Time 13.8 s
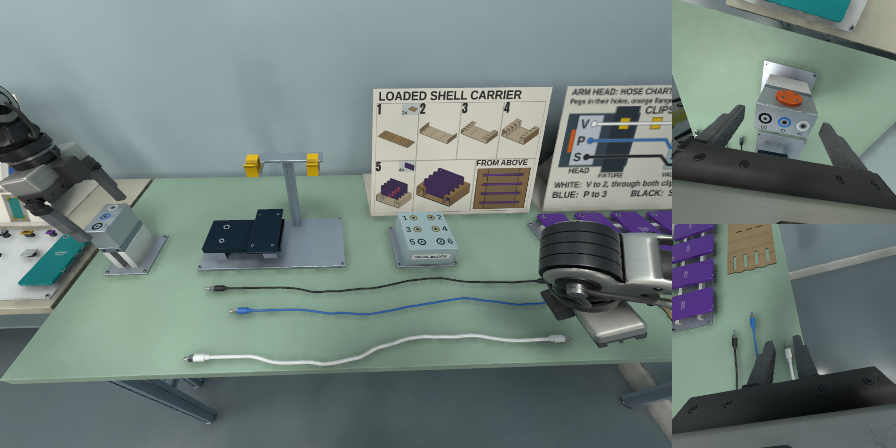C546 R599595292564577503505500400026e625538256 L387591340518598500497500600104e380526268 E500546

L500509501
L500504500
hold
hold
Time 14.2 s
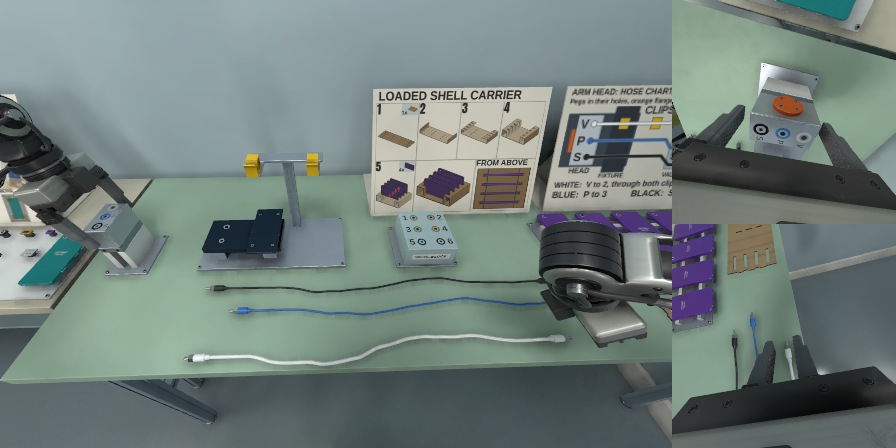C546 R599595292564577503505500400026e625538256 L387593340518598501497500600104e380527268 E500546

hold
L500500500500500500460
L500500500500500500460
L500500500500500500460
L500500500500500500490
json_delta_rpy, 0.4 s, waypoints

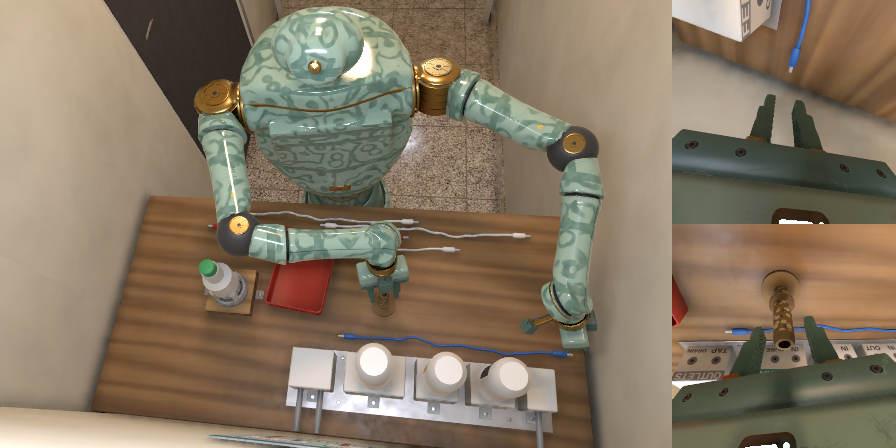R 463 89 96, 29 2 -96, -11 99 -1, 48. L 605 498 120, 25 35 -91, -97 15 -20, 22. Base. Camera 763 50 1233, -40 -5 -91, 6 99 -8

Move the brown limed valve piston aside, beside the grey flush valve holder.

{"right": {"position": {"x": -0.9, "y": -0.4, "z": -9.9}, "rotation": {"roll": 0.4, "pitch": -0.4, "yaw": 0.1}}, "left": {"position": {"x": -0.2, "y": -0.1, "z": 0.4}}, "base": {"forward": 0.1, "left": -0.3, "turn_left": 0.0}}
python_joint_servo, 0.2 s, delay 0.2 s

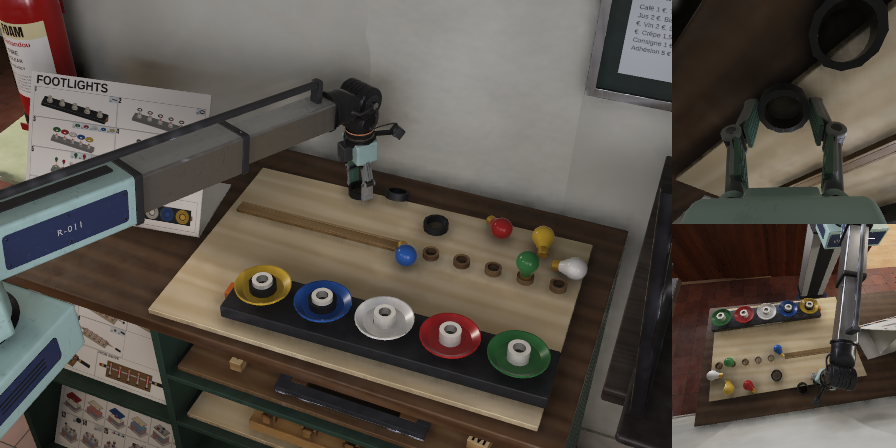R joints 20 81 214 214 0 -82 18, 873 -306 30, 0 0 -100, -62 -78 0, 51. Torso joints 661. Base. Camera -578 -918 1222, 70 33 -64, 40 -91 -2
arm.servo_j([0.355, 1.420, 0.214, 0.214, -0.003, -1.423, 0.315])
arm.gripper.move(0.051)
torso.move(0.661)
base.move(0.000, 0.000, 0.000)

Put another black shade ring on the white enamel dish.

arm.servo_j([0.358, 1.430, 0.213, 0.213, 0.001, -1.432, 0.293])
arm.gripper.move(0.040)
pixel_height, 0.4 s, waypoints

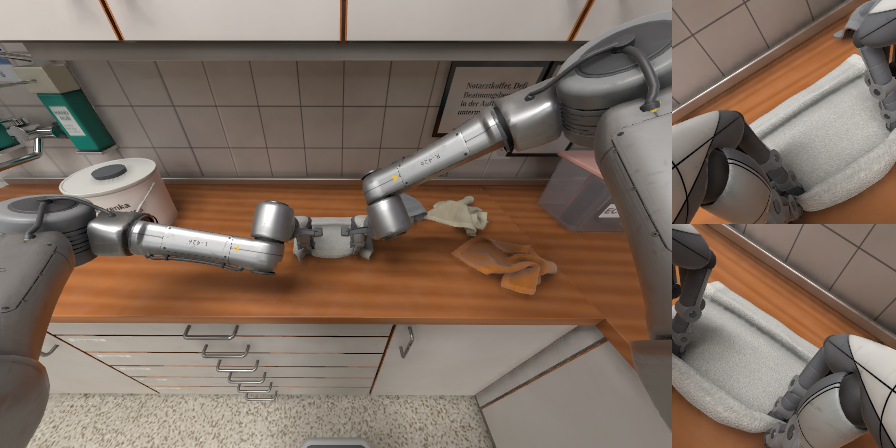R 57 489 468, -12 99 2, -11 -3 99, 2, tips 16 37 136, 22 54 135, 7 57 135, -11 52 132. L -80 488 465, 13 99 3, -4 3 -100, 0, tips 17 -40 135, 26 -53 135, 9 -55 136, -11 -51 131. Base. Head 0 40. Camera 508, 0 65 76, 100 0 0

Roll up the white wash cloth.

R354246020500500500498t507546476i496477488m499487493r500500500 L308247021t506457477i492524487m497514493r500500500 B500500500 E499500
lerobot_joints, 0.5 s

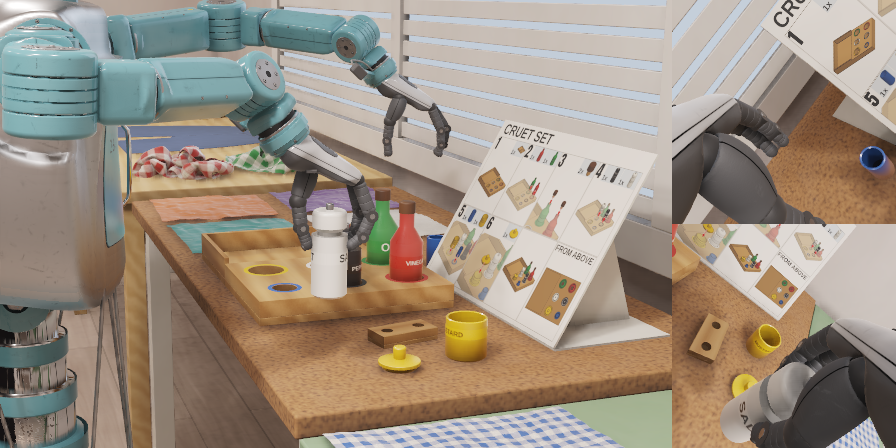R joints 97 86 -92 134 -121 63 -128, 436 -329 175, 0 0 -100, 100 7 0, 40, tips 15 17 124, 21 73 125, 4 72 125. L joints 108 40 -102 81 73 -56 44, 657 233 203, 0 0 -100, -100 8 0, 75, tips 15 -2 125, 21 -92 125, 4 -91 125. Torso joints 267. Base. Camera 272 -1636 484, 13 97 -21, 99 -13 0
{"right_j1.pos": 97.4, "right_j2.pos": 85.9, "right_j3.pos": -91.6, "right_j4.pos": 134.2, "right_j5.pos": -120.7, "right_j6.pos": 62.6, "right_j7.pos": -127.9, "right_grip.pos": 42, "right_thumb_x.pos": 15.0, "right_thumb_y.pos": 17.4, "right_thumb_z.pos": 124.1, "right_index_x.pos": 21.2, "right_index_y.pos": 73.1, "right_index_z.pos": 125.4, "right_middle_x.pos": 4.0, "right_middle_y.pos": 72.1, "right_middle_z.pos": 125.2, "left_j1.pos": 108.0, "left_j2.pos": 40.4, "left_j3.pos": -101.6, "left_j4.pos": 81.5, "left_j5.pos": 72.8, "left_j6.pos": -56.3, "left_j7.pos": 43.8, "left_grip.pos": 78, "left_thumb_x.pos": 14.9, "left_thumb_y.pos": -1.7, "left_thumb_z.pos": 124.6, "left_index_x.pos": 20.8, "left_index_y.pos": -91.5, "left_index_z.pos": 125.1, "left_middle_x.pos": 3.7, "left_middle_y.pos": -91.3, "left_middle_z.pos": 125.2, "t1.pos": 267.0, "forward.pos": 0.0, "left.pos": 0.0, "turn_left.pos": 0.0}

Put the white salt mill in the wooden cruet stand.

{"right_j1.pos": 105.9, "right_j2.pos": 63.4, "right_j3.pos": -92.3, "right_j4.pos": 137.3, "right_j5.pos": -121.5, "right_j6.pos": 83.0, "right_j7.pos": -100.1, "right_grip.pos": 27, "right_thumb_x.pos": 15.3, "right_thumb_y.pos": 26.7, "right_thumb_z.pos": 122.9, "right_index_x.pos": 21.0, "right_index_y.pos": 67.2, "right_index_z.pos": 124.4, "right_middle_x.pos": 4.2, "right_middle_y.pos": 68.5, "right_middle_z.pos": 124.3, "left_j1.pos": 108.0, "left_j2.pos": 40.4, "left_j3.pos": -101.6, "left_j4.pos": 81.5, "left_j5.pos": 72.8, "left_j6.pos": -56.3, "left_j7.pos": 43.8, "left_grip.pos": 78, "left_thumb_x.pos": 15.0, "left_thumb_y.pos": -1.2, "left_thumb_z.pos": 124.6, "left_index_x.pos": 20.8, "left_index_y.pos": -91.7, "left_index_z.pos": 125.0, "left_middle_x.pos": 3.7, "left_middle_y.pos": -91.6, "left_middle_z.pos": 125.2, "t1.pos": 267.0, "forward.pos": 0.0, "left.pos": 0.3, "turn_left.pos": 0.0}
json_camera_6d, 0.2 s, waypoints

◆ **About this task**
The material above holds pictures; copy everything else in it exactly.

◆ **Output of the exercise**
Time 13.8 s
C546 R599595292564577503505500400026e625538256 L387591340518598500497500600104e380526268 E500546

L500509501
L500504500
hold
hold
Time 14.2 s
C546 R599595292564577503505500400026e625538256 L387593340518598501497500600104e380527268 E500546

hold
L500500500500500500460
L500500500500500500460
L500500500500500500460
L500500500500500500490
json_delta_rpy, 0.4 s, waypoints

R 463 89 96, 29 2 -96, -11 99 -1, 48. L 605 498 120, 25 35 -91, -97 15 -20, 22. Base. Camera 763 50 1233, -40 -5 -91, 6 99 -8

Move the brown limed valve piston aside, beside the grey flush valve holder.

{"right": {"position": {"x": -0.9, "y": -0.4, "z": -9.9}, "rotation": {"roll": 0.4, "pitch": -0.4, "yaw": 0.1}}, "left": {"position": {"x": -0.2, "y": -0.1, "z": 0.4}}, "base": {"forward": 0.1, "left": -0.3, "turn_left": 0.0}}
python_joint_servo, 0.2 s, delay 0.2 s

R joints 20 81 214 214 0 -82 18, 873 -306 30, 0 0 -100, -62 -78 0, 51. Torso joints 661. Base. Camera -578 -918 1222, 70 33 -64, 40 -91 -2
arm.servo_j([0.355, 1.420, 0.214, 0.214, -0.003, -1.423, 0.315])
arm.gripper.move(0.051)
torso.move(0.661)
base.move(0.000, 0.000, 0.000)

Put another black shade ring on the white enamel dish.

arm.servo_j([0.358, 1.430, 0.213, 0.213, 0.001, -1.432, 0.293])
arm.gripper.move(0.040)
pixel_height, 0.4 s, waypoints

R 57 489 468, -12 99 2, -11 -3 99, 2, tips 16 37 136, 22 54 135, 7 57 135, -11 52 132. L -80 488 465, 13 99 3, -4 3 -100, 0, tips 17 -40 135, 26 -53 135, 9 -55 136, -11 -51 131. Base. Head 0 40. Camera 508, 0 65 76, 100 0 0

Roll up the white wash cloth.

R354246020500500500498t507546476i496477488m499487493r500500500 L308247021t506457477i492524487m497514493r500500500 B500500500 E499500
lerobot_joints, 0.5 s

R joints 97 86 -92 134 -121 63 -128, 436 -329 175, 0 0 -100, 100 7 0, 40, tips 15 17 124, 21 73 125, 4 72 125. L joints 108 40 -102 81 73 -56 44, 657 233 203, 0 0 -100, -100 8 0, 75, tips 15 -2 125, 21 -92 125, 4 -91 125. Torso joints 267. Base. Camera 272 -1636 484, 13 97 -21, 99 -13 0
{"right_j1.pos": 97.4, "right_j2.pos": 85.9, "right_j3.pos": -91.6, "right_j4.pos": 134.2, "right_j5.pos": -120.7, "right_j6.pos": 62.6, "right_j7.pos": -127.9, "right_grip.pos": 42, "right_thumb_x.pos": 15.0, "right_thumb_y.pos": 17.4, "right_thumb_z.pos": 124.1, "right_index_x.pos": 21.2, "right_index_y.pos": 73.1, "right_index_z.pos": 125.4, "right_middle_x.pos": 4.0, "right_middle_y.pos": 72.1, "right_middle_z.pos": 125.2, "left_j1.pos": 108.0, "left_j2.pos": 40.4, "left_j3.pos": -101.6, "left_j4.pos": 81.5, "left_j5.pos": 72.8, "left_j6.pos": -56.3, "left_j7.pos": 43.8, "left_grip.pos": 78, "left_thumb_x.pos": 14.9, "left_thumb_y.pos": -1.7, "left_thumb_z.pos": 124.6, "left_index_x.pos": 20.8, "left_index_y.pos": -91.5, "left_index_z.pos": 125.1, "left_middle_x.pos": 3.7, "left_middle_y.pos": -91.3, "left_middle_z.pos": 125.2, "t1.pos": 267.0, "forward.pos": 0.0, "left.pos": 0.0, "turn_left.pos": 0.0}

Put the white salt mill in the wooden cruet stand.

{"right_j1.pos": 105.9, "right_j2.pos": 63.4, "right_j3.pos": -92.3, "right_j4.pos": 137.3, "right_j5.pos": -121.5, "right_j6.pos": 83.0, "right_j7.pos": -100.1, "right_grip.pos": 27, "right_thumb_x.pos": 15.3, "right_thumb_y.pos": 26.7, "right_thumb_z.pos": 122.9, "right_index_x.pos": 21.0, "right_index_y.pos": 67.2, "right_index_z.pos": 124.4, "right_middle_x.pos": 4.2, "right_middle_y.pos": 68.5, "right_middle_z.pos": 124.3, "left_j1.pos": 108.0, "left_j2.pos": 40.4, "left_j3.pos": -101.6, "left_j4.pos": 81.5, "left_j5.pos": 72.8, "left_j6.pos": -56.3, "left_j7.pos": 43.8, "left_grip.pos": 78, "left_thumb_x.pos": 15.0, "left_thumb_y.pos": -1.2, "left_thumb_z.pos": 124.6, "left_index_x.pos": 20.8, "left_index_y.pos": -91.7, "left_index_z.pos": 125.0, "left_middle_x.pos": 3.7, "left_middle_y.pos": -91.6, "left_middle_z.pos": 125.2, "t1.pos": 267.0, "forward.pos": 0.0, "left.pos": 0.3, "turn_left.pos": 0.0}
json_camera_6d, 0.2 s, waypoints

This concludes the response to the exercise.